UBC Theses and Dissertations
Canadian populations and melanin biosynthetic genes of Ceratocystis resinifera Loppnau, Peter Arne
This thesis extends our knowledge concerning the sapstain fungus Ceratocystis resinifera. The presented work covers two subject areas of research. The first reports the collection and identification of Canadian populations of C. resinifera, while the second reports the isolation and characterization of three genes encoding melanin biosynthetic enzymes. C. resinifera was identified as a deep stain fungus present in softwood logs across Canada. It was a generalist, not specific to any one-host tree since both Pinus and Picea species were colonized. Molecular methods (PCR-RFLP) were used to positively identify the collected isolates. DNA sequence information indicated that there was low genetic variability within these Canadian populations of C. resinifera, and this conclusion was confirmed by our collaborators using RAPD analysis of genomic DNA markers (Morin 2002). Three genes, PKS1, 4HNR, and SD1, encoding for melanin biosynthetic enzymes were isolated. PKS1 encoded for a typical type I fungal pentaketide synthase responsible for 1,3,6,8,- tetrahydroxynaphthalene synthesis. 4HNR encoded for a 1,3,6,8,-tetrahydroxynaphthalene reductase and the gene product was also found to have 1,3,8,-tetrahydroxynaphthalene reductase activity in Magneporthe grisea. SD1 encoded for a scytalone dehydratase.

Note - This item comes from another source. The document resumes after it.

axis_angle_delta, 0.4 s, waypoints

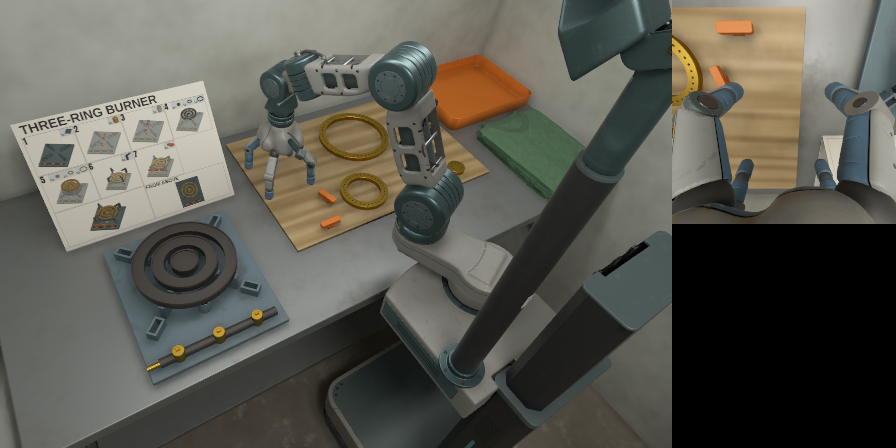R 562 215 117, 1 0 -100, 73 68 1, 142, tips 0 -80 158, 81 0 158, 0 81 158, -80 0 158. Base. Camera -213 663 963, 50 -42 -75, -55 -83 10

The pigment responsible for wood stain in C. resinifera was confirmed to be DHNmelanin. Targeted disruption of PKS1 resulted in strains with an albino phenotype. The addition of scytalone to disrupted strains and the recovery of pigmentation confirmed that the genetic lesion occurred in an enzyme at the beginning of a DHN-melanin pathway. Other than the loss of pigmentation, no secondary effects on the growth of albino strains were observed. The presented work should stimulate further research into the molecular genetics of melanin production in sapstain fungi. Also, it should contribute to our knowledge concerning the pigmentation and population structure of C. resinifera, which we propose as a candidate organism for biological control to prevent sapstain in Canadian softwood logs.